The processor consists of multiple cores, each with private L1 instruction and data caches. The cores share the L2 cache.
Each core has a single-issue, in-order execution pipeline with multiple hardware threads. Each thread looks like a separate processor to software, with a full set of general purpose registers. However, the threads share L1 caches and arithmetic pipelines. The processor issues an instruction from a different thread each cycle, skipping threads that are waiting on a cache miss or data dependency. This keeps arithmetic and memory units utilized.
When a data cache miss, branch, or exception occurs, the core rolls back the thread that caused it. It invalidates instructions in the pipeline that were issued by that thread after the offending instruction. If a branch instruction caused the rollback, it resets the program counter to the target of the branch and continues execution from there. If a cache miss caused the rollback, it resets the program counter to the memory instruction that caused the miss and suspends the thread. When the memory subsystem satisfies the miss, the core reissues the memory instruction.
There are 16 parallel arithmetic pipelines, each corresponding to a vector lane. Scalar-only instructions use the lowest lane. Instructions can mix scalar and vector operands. A scalar source operand is duplicated across all lanes. The processor can optionally write back vector results to a subset of lanes if an instruction specifies a mask register.
This diagram shows the execution pipeline for a single core (click to expand):
This stage contains a program counter for each hardware thread. It selects one to fetch each cycle, skipping threads that are waiting on instruction cache misses or who's instruction FIFOs are full. It increments the program counter of the issued thread, effectively always predicting that branches are not taken.
The instruction cache is set associative. Each way of the instruction cache has a separate bank of SRAM containing tag values for the cached lines as well as valid bits. This stage reads those in parallel using the middle bits of the instruction address (the set index) as the address. Tag memory has one cycle of latency, so the next stage handles the result. Tag memory has independent read and write ports, so it can process a read the same cycle the memory subsystem is fulfilling a cache miss.
The stage also contains a least recently used list of ways for each cache set. A signal from the next stage updates these when there is a cache hit. This is read by the L2 cache interface when a response comes in to determine which way to put newly loaded cache lines into.
A TLB could be added to this stage to support virtual memory, but that is not currently implemented.
This stage compares each of the way tags read in the previous stage to the requested tag. If a cache hit occurs, it issues the instruction cache data address--formed from the way and the set indices--to instruction cache data memory. If a miss occurs, it enqueues a fill request in the instruction cache load miss queue. Both the L1 instruction and data caches can continue to process requests while misses are pending. This allows threads to hide the latency of cache misses.
The decode stage determines which register operands are needed for the instruction. It uses multiplexers to extract the register indices from the instruction, and maps them to register file ports. It determines the latency of the instruction--which is equivalent to the number of execution stages in the pipeline.
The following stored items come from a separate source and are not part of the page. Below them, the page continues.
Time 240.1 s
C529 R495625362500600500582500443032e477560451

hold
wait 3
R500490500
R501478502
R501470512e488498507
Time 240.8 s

The thread select stage uses the latency to track register writeback conflicts.
The thread select stage contains a FIFO of decoded instructions for each thread. Each cycle, it picks an instruction from one of the threads to issue. It skips threads that are unable to run because of operand dependencies, structural hazards, or cache misses. It uses a round robin selection policy, switching threads each cycle whenever possible.
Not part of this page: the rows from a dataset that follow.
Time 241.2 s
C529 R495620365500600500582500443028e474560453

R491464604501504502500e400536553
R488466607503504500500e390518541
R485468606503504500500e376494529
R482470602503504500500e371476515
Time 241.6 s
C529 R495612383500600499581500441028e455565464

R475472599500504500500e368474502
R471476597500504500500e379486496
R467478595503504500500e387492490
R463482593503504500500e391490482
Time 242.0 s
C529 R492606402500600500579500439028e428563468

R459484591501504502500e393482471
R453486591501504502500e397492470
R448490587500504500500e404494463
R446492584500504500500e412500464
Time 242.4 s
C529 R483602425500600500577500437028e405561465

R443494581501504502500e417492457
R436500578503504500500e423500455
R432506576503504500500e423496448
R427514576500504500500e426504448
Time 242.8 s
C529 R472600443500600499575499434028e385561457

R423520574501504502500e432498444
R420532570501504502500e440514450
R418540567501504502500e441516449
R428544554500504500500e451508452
Each thread has its own scoreboard, which tracks operand dependencies between instructions. There are two situations where a dependency can occur. The most common is a read-after-write dependency, which occurs when an operand to an instruction is result of a previous one. For example, in the following, the second instruction uses register s0, which is the updated by the first instruction. It takes several cycles to compute the result. If thread select stage were to issue the dependent instruction too soon after, it would get the stale value in the register:
add_f s0, s1, s2 add_f s3, s0, s4
The other type of dependency is a write-after-write dependency, where a destination register is written back-to-back by instructions with different latencies.
Each scoreboard contains a pending bit for each register, which is used as follows:
Because the execution pipelines have different lengths, it is possible for instructions issued in different cycles to arrive at the writeback stage simultaneously. This must be avoided because the writeback stage can only retire one instruction per cycle. The thread select stage prevents this by delaying the issue of instructions that would conflict. A shift register, shared between all threads, tracks which stages have active instructions. Each thread checks the appropriate shift register bit based on the latency of the next instruction to be issued.
The thread select stage tracks if a thread is waiting because the store queue is full or a data cache miss has occurred. It doesn't issue instructions from waiting threads until a signal from the data cache marks it runnable again.
Some instructions must be issued more than once to complete. For example, scatter/gather vector memory operations perform a separate cache access for each lane. The thread select stage issues these instructions multiple times with a separate subcycle counter signal. When a rollback occurs, the thread select stage resets the subcycle to the one that triggered the rollback. The subcycle mechanism is generic and could support having fewer execution units than vector lanes or other complex instructions.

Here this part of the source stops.